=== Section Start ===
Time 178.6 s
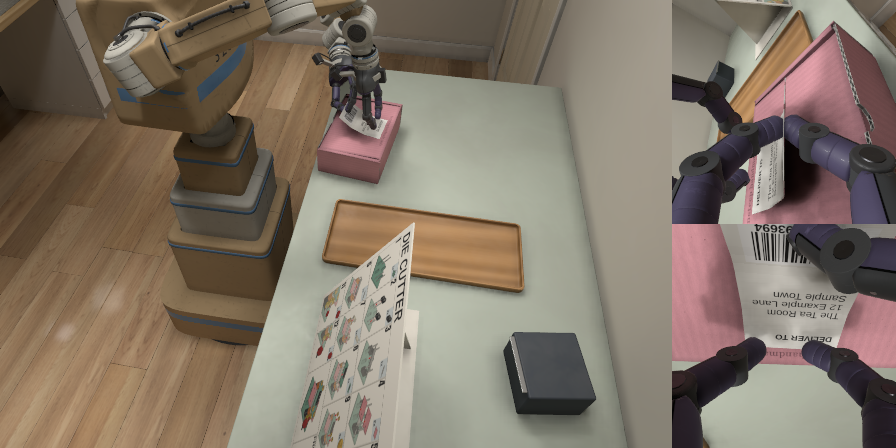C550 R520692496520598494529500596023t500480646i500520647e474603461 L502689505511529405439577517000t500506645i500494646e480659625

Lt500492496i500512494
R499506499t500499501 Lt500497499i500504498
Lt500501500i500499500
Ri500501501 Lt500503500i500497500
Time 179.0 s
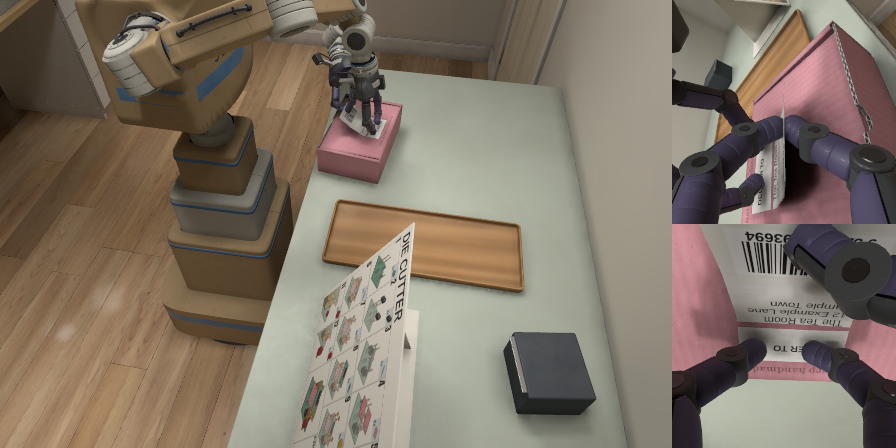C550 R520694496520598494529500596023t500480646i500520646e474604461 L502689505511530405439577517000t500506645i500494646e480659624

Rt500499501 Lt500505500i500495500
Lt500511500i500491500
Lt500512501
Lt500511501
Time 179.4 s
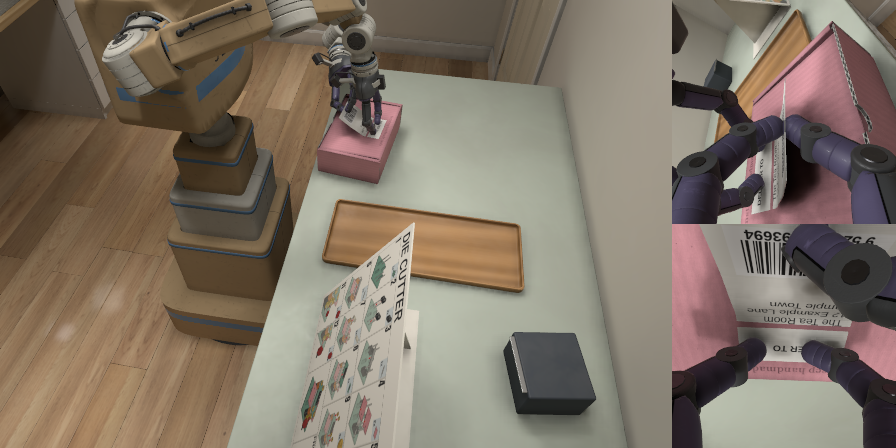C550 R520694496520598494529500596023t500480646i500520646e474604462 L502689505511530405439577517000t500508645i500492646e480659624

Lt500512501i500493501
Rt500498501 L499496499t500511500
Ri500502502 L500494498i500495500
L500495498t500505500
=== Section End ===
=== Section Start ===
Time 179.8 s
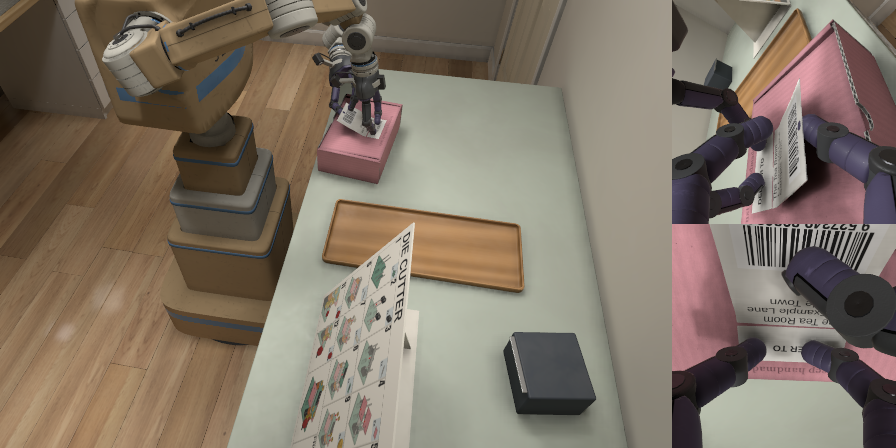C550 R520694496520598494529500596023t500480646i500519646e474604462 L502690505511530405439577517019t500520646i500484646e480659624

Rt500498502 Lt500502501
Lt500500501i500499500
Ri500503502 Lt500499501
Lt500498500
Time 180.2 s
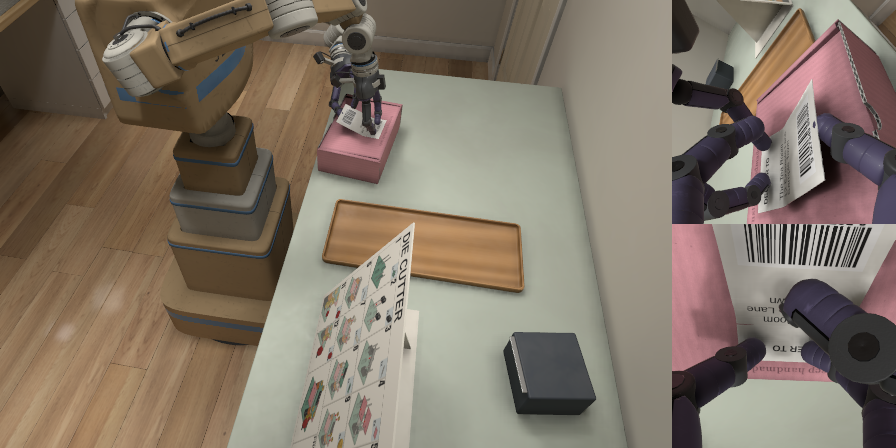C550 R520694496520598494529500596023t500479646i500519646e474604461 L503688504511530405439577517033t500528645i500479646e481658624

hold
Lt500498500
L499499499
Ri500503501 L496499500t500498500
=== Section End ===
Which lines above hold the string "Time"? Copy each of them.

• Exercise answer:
Time 178.6 s
Time 179.0 s
Time 179.4 s
Time 179.8 s
Time 180.2 s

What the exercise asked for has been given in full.